岡久 太郎
研究概要
我々は普段コミュニケーションを行う際、現在耳にしている単語の羅列のみを処理しているのではなく、それ以外の多様な情報を組み合わせて他者に自身の意図を伝え、他者の意図を理解しています。言語学では、理解の対象となっている言語情報の周辺に(時間的・空間的に)存在する情報を文脈と呼びます。このような文脈が言語の伝達・理解にどのような影響を与えるのかについて認知言語学の観点から研究を行っています。
認知言語学と文脈
認知言語学では、文法を規則の集合としてではなく、実際の言語使用に根ざした言語表現の組み合わせパターン (=構文, construction) の記憶として考えます。この考え方を使用基盤モデル (Usage-based Model) と言います。
使用基盤モデルの考え方において、言語習得は言語経験において頻繁に観察されるパターンを構文として記憶していくと想定しています。この時、構文の構成要素として記憶される外界からの刺激は、言語情報のみに留まらず、言語以外のマルチモーダル情報を含んでいると想定されています。私の研究では、いかなる種類の情報が言語の意味に関わっているのかを明らかにすることを目指して研究を行っています。
イントネーションと発話の意味
発話全体の意味を反映した音の上がり下がりをイントネーションと呼びます。音声会話において、イントネーションは肯定文であれば下降調、疑問文であれば上昇調というように、文法的な役割を果たすこともあります。

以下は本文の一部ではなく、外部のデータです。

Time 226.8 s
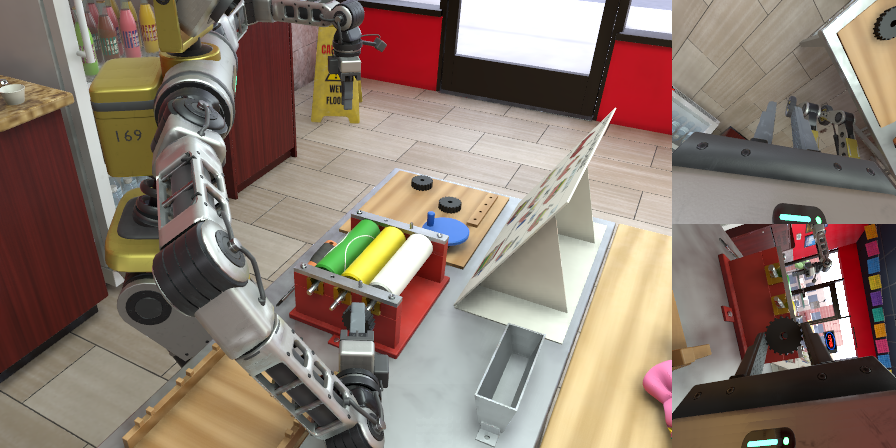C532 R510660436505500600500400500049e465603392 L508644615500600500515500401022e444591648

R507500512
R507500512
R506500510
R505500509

特に日本語では、意図された文法構造(=統語構造)に応じて、イントネーションのパターンが変わるということが古くから知られています。このような特定の言語表現と結びつくイントネーションパターンも構文の構成要素の一つと考えることができます。このようにイントネーションを構文の観点から捉えることで、言語表現の意味との関わりを考える研究を行っています。
ジェスチャーと発話の意味
我々は日常会話において様々なジェスチャーを発話に共起させています。ジェスチャーは、電話会話のような相手に自分の姿が見えない場合にも自然と発話に共起することが多々あります。ここから窺えるのは、ジェスチャーは単なる補助的な伝達手段ではなく、言語使用と深く結びついた、構文の構成要素となりうるものであるということです。事実、話者の母語が持っている文法的特徴に応じて、特定の発話に共起するジェスチャーのパターンが異なるという研究結果も報告されています。私の研究では、主に言語の文法的な側面とジェスチャーの対応関係に着目しています。